— Ну, наконец-то, — послышался от окна голос да Корте, — они поладили. Немец кивнул.
— О нет. Отнюдь, — возразил Ландриано. — Видите, шталмейстер все еще его уговаривает. Когда речь о деньгах, эти немцы упрямо стоят на своем. Никак их с места не сдвинешь, евреи и те сговорчивей.
Вновь настала тишина. Ландриано и да Корте продолжали следить за торгом. От настоятельского кресла доносилось ровное спокойное дыхание. Кривелли жестом подозвала слугу, совсем еще мальчика, который принес блюдо с фруктами и хотел было тихонько удалиться, и, указав на гаснущий камин, шепотом велела ему подбросить дров.

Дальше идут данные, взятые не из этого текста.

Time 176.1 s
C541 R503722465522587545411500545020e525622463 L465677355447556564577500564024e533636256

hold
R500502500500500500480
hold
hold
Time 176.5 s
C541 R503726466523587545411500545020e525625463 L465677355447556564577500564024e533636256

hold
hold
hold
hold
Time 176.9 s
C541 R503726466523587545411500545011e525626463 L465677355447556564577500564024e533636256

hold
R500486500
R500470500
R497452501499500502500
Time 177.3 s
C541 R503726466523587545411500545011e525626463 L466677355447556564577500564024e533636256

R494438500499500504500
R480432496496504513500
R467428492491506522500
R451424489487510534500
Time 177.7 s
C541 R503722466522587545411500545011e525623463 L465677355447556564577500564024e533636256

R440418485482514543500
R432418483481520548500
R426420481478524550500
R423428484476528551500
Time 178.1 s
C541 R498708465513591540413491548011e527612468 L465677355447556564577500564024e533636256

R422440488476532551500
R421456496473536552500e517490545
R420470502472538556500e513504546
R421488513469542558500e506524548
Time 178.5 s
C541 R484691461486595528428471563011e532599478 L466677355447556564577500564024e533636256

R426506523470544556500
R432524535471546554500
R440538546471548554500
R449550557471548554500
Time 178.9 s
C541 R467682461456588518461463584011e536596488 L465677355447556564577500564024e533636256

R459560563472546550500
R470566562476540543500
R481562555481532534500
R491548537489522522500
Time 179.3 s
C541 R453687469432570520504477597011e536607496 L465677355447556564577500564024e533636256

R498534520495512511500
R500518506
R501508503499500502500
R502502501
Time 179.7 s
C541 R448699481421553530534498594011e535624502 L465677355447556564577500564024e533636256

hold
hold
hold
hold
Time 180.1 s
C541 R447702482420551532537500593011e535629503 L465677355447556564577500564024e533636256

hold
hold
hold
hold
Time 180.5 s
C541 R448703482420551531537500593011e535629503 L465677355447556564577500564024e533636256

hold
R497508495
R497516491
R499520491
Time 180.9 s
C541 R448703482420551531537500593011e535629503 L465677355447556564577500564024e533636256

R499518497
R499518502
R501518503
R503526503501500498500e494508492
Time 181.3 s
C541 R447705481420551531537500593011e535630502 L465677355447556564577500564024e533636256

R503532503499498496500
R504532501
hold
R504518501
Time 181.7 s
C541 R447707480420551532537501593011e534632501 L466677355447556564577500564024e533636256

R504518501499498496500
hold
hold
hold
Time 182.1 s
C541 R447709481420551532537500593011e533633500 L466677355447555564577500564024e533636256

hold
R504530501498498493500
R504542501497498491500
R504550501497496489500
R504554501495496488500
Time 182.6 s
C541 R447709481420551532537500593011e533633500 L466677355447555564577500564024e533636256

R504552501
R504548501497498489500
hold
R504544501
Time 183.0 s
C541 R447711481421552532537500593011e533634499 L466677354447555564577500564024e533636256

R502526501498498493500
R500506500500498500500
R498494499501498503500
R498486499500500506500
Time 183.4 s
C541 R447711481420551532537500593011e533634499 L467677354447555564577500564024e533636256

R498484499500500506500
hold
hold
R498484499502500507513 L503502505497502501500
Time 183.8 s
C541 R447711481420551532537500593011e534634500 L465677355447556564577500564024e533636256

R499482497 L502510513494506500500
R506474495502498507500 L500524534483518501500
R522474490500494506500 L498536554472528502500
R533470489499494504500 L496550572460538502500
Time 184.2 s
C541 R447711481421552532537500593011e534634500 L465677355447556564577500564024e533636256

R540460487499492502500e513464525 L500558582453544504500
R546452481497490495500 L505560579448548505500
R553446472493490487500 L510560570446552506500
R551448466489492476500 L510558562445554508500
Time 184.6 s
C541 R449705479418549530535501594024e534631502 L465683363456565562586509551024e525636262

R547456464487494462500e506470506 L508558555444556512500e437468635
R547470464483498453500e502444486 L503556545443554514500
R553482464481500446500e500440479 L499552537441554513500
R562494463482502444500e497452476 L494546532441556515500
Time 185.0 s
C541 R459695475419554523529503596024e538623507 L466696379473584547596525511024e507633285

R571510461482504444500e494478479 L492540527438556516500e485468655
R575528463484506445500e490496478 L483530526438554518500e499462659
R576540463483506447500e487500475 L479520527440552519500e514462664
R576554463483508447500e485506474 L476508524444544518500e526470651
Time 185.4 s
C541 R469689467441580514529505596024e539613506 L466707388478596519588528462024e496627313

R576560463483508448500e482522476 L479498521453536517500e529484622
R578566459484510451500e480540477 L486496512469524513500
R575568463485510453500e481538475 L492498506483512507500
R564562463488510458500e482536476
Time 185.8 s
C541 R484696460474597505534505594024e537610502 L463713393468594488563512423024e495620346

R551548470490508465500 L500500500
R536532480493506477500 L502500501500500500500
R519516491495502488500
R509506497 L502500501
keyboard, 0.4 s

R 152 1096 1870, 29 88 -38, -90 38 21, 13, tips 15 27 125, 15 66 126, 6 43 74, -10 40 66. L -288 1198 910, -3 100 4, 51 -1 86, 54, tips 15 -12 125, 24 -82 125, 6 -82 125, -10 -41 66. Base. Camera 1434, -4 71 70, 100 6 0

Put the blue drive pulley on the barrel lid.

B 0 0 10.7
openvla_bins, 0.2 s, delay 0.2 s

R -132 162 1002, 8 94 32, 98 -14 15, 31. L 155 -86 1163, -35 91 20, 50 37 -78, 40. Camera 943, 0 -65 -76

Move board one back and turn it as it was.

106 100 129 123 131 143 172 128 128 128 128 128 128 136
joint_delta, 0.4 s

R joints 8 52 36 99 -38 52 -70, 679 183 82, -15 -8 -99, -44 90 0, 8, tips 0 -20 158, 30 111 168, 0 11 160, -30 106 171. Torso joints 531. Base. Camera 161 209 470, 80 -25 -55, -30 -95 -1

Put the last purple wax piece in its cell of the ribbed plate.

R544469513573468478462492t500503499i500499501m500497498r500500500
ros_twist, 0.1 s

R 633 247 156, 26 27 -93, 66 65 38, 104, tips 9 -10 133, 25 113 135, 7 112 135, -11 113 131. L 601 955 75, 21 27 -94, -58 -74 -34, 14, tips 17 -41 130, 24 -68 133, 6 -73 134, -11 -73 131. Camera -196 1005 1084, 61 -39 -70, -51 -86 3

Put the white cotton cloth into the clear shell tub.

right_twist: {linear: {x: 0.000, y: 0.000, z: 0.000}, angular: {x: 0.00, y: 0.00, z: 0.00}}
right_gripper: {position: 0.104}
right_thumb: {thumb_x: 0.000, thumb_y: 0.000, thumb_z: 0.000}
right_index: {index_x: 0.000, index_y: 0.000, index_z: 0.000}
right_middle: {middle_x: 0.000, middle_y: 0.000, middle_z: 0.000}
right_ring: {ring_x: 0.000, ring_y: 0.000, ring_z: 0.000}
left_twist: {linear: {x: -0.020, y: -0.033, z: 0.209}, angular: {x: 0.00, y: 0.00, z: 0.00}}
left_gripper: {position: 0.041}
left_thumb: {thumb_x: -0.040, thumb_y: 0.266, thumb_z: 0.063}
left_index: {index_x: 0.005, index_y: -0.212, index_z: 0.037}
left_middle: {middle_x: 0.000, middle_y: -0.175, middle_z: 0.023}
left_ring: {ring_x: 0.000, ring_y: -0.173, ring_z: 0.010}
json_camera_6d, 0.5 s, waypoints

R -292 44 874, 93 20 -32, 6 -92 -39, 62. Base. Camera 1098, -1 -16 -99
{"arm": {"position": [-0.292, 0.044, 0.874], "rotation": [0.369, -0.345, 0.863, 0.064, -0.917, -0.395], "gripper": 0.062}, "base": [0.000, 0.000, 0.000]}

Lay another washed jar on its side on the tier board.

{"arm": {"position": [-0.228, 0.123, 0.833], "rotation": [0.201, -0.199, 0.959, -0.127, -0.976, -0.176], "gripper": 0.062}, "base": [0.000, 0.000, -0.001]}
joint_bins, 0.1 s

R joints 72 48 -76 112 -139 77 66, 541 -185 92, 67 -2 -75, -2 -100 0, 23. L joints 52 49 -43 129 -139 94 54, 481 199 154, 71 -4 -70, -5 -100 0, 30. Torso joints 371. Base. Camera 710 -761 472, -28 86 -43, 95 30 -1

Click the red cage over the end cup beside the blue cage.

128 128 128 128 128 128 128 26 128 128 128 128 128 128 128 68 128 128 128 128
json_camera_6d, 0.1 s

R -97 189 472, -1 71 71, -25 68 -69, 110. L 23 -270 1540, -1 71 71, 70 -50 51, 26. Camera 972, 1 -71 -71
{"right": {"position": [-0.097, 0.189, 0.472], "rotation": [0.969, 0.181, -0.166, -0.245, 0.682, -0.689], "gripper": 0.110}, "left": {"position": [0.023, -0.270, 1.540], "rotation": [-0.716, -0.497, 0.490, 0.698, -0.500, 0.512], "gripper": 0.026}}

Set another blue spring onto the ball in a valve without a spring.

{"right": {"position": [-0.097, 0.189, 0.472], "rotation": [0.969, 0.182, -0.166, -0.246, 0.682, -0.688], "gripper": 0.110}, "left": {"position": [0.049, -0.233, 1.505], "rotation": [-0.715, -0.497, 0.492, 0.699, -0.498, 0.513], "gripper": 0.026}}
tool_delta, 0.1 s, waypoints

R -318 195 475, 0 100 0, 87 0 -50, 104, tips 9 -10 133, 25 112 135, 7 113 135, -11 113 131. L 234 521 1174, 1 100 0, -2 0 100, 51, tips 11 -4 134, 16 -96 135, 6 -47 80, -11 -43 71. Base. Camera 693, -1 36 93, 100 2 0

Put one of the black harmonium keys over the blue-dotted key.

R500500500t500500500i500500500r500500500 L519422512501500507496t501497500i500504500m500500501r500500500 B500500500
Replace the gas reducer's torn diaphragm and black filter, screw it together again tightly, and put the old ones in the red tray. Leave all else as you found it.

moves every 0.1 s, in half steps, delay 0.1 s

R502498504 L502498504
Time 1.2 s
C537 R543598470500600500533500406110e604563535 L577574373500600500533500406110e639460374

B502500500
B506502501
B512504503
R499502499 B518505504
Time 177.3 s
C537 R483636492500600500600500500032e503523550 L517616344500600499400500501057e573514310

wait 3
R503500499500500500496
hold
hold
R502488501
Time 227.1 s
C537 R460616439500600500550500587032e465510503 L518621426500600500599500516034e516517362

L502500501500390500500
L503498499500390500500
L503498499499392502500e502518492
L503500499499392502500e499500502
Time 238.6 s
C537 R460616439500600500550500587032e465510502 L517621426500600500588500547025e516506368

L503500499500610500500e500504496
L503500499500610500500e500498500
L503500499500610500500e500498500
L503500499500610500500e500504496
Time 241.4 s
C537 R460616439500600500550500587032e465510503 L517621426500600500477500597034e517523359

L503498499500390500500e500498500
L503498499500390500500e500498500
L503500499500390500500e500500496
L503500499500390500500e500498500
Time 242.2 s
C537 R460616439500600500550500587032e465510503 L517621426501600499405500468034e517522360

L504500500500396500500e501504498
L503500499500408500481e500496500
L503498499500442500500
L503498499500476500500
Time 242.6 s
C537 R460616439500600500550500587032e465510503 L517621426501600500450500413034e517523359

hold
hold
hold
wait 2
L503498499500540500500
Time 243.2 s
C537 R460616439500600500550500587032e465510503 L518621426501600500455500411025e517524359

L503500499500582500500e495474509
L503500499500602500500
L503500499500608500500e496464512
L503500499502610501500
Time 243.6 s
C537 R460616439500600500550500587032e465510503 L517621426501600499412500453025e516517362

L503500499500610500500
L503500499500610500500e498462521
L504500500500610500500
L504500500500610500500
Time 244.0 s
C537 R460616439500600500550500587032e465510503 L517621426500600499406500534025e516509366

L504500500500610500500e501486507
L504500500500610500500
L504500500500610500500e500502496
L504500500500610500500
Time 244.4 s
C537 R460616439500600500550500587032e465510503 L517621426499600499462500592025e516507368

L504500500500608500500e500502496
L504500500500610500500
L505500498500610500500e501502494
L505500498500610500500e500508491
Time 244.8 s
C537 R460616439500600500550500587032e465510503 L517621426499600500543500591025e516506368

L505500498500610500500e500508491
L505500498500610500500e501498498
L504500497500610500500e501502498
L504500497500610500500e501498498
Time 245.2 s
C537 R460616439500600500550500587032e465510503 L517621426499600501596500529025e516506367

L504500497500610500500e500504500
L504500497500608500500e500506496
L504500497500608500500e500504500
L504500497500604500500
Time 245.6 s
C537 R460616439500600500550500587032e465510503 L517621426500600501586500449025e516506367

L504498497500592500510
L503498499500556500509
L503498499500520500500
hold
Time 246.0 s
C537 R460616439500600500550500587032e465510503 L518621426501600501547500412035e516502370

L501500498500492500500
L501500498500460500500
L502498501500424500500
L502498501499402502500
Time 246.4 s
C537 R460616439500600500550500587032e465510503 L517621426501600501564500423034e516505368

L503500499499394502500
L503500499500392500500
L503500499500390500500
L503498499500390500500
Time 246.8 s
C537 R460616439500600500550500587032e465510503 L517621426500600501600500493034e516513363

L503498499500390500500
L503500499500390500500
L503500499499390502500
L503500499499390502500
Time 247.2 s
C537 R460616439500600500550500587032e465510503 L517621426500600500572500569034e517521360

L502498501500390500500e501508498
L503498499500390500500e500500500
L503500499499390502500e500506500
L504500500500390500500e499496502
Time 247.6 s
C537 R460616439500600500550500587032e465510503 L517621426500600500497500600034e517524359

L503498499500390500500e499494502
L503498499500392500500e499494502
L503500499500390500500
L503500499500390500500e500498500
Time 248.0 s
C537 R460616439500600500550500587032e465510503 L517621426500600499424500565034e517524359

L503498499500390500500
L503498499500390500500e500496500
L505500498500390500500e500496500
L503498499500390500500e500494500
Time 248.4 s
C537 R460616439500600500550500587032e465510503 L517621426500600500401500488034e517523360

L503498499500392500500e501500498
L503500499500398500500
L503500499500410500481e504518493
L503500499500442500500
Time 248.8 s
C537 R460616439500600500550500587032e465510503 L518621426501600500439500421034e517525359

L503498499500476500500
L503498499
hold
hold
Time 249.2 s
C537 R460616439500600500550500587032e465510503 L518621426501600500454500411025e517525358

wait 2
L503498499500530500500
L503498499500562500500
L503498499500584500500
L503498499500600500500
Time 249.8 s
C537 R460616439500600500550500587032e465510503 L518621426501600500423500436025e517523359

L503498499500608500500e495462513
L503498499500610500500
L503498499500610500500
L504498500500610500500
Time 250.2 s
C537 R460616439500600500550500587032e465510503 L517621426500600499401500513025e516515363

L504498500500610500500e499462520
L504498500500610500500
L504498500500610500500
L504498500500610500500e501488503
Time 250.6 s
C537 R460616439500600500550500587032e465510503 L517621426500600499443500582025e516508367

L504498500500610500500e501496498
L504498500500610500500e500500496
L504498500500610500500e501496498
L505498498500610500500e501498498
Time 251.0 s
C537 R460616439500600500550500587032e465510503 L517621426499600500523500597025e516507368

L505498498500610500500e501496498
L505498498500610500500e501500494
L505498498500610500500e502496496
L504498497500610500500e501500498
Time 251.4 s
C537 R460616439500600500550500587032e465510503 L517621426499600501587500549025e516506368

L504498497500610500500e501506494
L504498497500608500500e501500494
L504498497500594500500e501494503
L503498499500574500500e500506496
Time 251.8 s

— Я не нашел во Флоренции глухого, — опять заговорил мессир Леонардо. — Во всем городе будто и впрямь не было тогда ни единого человека, который в такой степени утратил слух, чтобы я мог привлечь его для моих штудий. День за днем я ходил по рынкам и расспрашивал там покупателей и продавцов, посылал слугу в окрестные деревни, но, воротившись вечером, он рассказывал только о слепых, параличных и иных калеках — глухой ему тоже не встречался. И вот однажды, когда я пришел домой с рынка, меня ждал незнакомец, совершенно глухой. Это был ссыльный, он тайком вернулся во Флоренцию и на улице ненароком угодил в лапы стражников, а Лоренцо Великолепный, чтобы покарать его и рассчитывая тем оказать мне услугу, повелел лишить его слуха. Подумайте только, судари мои! Хитроумный инструмент, заключенный высочайшим разумом в столь малом пространстве, дабы человек мог воспринимать многообразные звуки и шумы мироздания и все их, какой бы природы они ни были, воспроизводить с одинаковой верностью, — этот тонкий инструмент безжалостно сломали, да еще ради меня. Поймите, я не хотел ни продолжать работу над картиной, ни оставаться в городе, где мне выпала этакая «милость». Что правда, то правда, монахи Сан-Донато потерпели убыток — ведро вина и кой-какие деньги, отпущенные мне на краски, масло и свинцовые белила, — но как ничтожна их потеря рядом с тою, что постигла ссыльного, и ради чего? Ради этого убогого поклонения царей-волхвов, которые признают Господа и все же ни в грош не ставят Его чудные дела.
Средь тишины, что повисла в зале, явственно слышалось дыхание настоятеля: усталый от езды по скверным дорогам, от напряженных споров и оттого, что любой рассказ, который ему поневоле приходилось слушать, очень быстро его утомлял, почтенный прелат задремал в своем кресле. Сон разгладил его черты, стер из них гневливость, и теперь лицо его с упавшими на лоб реденькими седыми прядями было лицом отрешенного от земных забот миролюбивого старца, и вот так, во сне, он отстаивал свое дело против мессира Леонардо не в пример лучше, чем прежде, когда норовил съязвить или вспыхивал гневом.
— Ах, мессир Леонардо, — сказал герцог, помолчав, — мы поистине воочию увидели, каким это чудесное «Поклонение» должно было стать по вашему замыслу, и очень жаль, что значительные усилия, приложенные вами тогда, не дали иных плодов, кроме этой небольшой истории, хотя и печальной, однако ж в ваших устах прозвучавшей прекрасно. Но вы так и не объяснили нам, отчего столь упорно отлыниваете от работы над «Тайною вечерей», завершения которой этот вот старец требует с нетерпением, каковое может проистекать только от великой любви к вашему искусству и к вашей персоне.
— Оттого, что у меня покуда нет самого главного, я не вижу его, то бишь не вижу голову Иуды, — отвечал мессир Леонардо. — Поймите меня правильно, милостивые государи: я ищу не какого-нибудь мошенника или иного злодея, нет, я хочу найти самого дурного человека во всем Милане, за ним я гоняюсь, чтобы наделить его чертами Иуду, я высматриваю его везде, где только ни бываю, день и ночь, на улицах, в трактирах, на рынках и при вашем дворе, государь, и пока он не будет найден, работа моя дальше не продвинется… ну разве что поставить Иуду спиной к зрителю, но это было бы для меня нечестием. Дайте мне Иуду, государь, и вы увидите, я тотчас примусь за работу.
— Да ведь вы говорили на днях, — скромно и почтительно возразил статский советник ди Трейо, — что отыскали самого дурного человека в Милане в лице некоего родовитого флорентийца, который, будучи весьма и весьма богат, заставляет свою дочь до глубокой ночи прясть шерсть и держит бедную девушку впроголодь? Намедни я встретил ее на рынке, где она, чтобы раздобыть денег, пыталась продать одно из своих немногих платьев.